El vínculo entre el crimen, la verdad y la justicia es una premisa de la sociedad moderna: todos creemos que debe haber una relación ente los tres. Una vez que se comete un crimen, la policía debe establecer qué sucedió y quién es responsable, y el sistema judicial debe darle seguimiento con un castigo adecuado. En México, esa premisa es tan antigua como la nación misma. Sin embargo, durante esas cuatro décadas de mediados del siglo XX, los mexicanos llegaron a definir la realidad más bien por la ausencia de esa conexión: la verdad acerca de los crímenes específicos solía ser imposible de conocer, con lo cual la justicia podía obtenerse sólo de manera ocasional, las más de las veces al margen de las instituciones estatales. De los años veinte a los cincuenta también vemos el desarrollo del lenguaje y los temas que le permitieron a los ciudadanos hablar del problema y mantenerlo en un lugar central de la vida pública. Sin embargo, este libro no se trata únicamente de símbolos o ideas. Incluso las percepciones —una palabra utilizada comúnmente por los políticos contemporáneos para insinuar que ellos saben más acerca de la realidad que la población— son resultado de prácticas llevadas a cabo lo mismo por actores sociales que por el Estado. Este libro rastrea las formas en las que se rompió el nexo entre crimen, verdad y justicia, y examina los intentos de la sociedad civil por restablecerlo. El periodo de la historia nacional que se aborda aquí, precedido por una dictadura y una guerra civil, fue testigo del desarrollo de una serie coherente de conocimientos y prácticas en torno al crimen y la justicia. Estas nociones básicas sobrevivieron más allá del fin de este periodo, cuando nuevas formas de crimen organizado y de complicidad y violencia por parte del Estado rebasaron la habilidad de la sociedad civil para lidiar con ellos.

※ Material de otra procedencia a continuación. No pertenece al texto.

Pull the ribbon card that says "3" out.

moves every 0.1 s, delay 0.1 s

En el México posrevolucionario, la historia del crimen está entrelazada con la historia política. A partir de 1876, el régimen porfirista logró proyectar una imagen de paz por encima de una realidad de violencia social y política. El gobierno hablaba del crimen, en particular de los robos insignificantes y del alcoholismo, como razones para desplegar el castigo como una forma de ingeniería social. Durante la Revolución, la definición legal del crimen prácticamente carecía de sentido, ya que los actos colectivos de robo, asesinato y violación no se castigaban y las autoridades no tenían la capacidad para garantizar la vida o la propiedad. Inmediatamente después de la guerra civil, la confluencia del acceso generalizado a las armas, el conflicto de clase y la laxitud del gobierno en relación con el crimen amplió el margen de tolerancia para la transgresión.1 Los años veinte vieron la consolidación de un gobierno basado en una amplia alianza entre las organizaciones de trabajadores y campesinos, los intelectuales progresistas y los capitalistas nacionales. A partir de 1929, un sistema de un solo partido oficial minimizó la competencia electoral y disciplinó a la clase política en todo el país, aunque no eliminó el clientelismo. Más o menos al mismo tiempo, nuevos códigos y otras reformas legales presagiaban un sistema penal moderno. Sin embargo, tras la fachada de una estabilidad corporativista, la vida pública era inestable y descentralizada, y los distintos actores sociales estaban encontrando nuevas formas de negociar sus relaciones con el Estado y traspasar las divisiones de clase. Las viejas prácticas criminales subsistieron, pero además emergieron formas modernas de criminalidad, las cuales se volvieron más prominentes en la vida pública.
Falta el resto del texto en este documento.